On-policy algorithms learn about the policy they are currently executing. Off-policy algorithms can learn about one policy while executing another — unlocking experience replay, data reuse, and learning from demonstrations.
In on-policy learning, the data used for updating the value function or policy must come from the current policy. SARSA and the REINFORCE algorithm are on-policy: they update using the actions actually taken. If the policy changes, old data becomes stale and must be discarded. This is wasteful but safe — the estimates are always consistent with what the agent is actually doing.
In off-policy learning, updates are performed using data from a different policy — the behavior policy — while estimating the value of the target policy. Q-learning is the canonical example: regardless of what action the agent actually took, the update uses $\max_{a'} Q(s', a')$ — the value of the best action, not the one chosen. This means data collected under any policy can be used to improve any other policy.
Off-policy learning enables two major capabilities. First, experience replay: store all past transitions in a replay buffer and sample from it during updates. The agent can learn from the same experience many times, dramatically improving data efficiency. DQN's replay buffer was central to its success on Atari. Second, learning from offline data: in offline RL (chapter 07), the agent learns entirely from a fixed dataset of previously collected transitions, without any environment interaction at all.
Importance sampling. When the behavior policy differs significantly from the target policy, raw off-policy estimates can be biased.
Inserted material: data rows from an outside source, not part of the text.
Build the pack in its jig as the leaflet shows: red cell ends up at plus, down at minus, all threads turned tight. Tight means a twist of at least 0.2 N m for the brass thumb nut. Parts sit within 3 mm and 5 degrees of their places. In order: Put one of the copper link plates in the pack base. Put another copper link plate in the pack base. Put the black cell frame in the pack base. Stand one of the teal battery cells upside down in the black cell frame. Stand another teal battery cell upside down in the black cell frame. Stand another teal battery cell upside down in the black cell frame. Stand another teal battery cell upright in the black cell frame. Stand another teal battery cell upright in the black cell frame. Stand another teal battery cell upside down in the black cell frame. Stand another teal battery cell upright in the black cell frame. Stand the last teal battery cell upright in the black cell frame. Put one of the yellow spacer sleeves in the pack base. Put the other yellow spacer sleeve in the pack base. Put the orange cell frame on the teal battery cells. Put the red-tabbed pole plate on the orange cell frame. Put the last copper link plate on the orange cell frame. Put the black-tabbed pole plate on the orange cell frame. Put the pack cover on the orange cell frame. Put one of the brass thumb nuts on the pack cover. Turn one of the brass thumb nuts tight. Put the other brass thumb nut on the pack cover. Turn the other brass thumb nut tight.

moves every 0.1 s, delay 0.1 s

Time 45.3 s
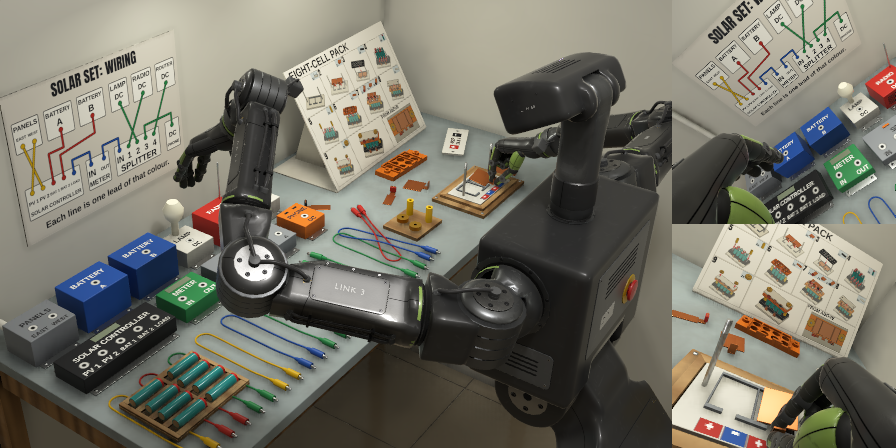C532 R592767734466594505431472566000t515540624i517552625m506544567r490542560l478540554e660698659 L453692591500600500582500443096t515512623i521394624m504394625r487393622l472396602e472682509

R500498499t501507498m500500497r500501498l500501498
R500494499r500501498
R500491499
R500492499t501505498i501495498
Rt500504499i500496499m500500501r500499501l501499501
Importance sampling corrects for this by reweighting transitions by the ratio $\pi_{\text{target}}(a \mid s) / \pi_{\text{behavior}}(a \mid s)$. The correction is exact but introduces high variance when the policies differ greatly. Managing this variance is a central challenge in off-policy actor-critic methods like SAC and TD3.
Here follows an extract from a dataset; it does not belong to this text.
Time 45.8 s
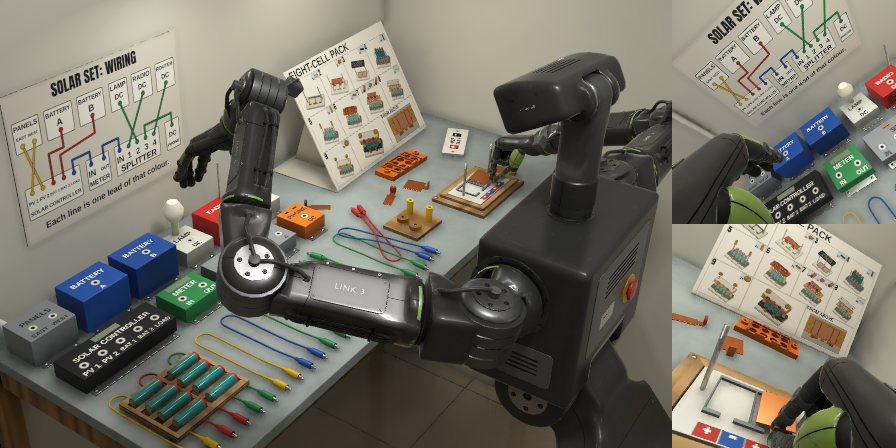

The on-policy / off-policy axis cuts across the model-based / model-free axis, giving a rough taxonomy: on-policy model-free (REINFORCE, PPO, A3C), off-policy model-free (Q-learning, DQN, SAC), on-policy model-based (Dyna with fresh rollouts), off-policy model-based (Dreamer, MBPO). Most frontier algorithms are off-policy — the data efficiency benefits are too large to ignore.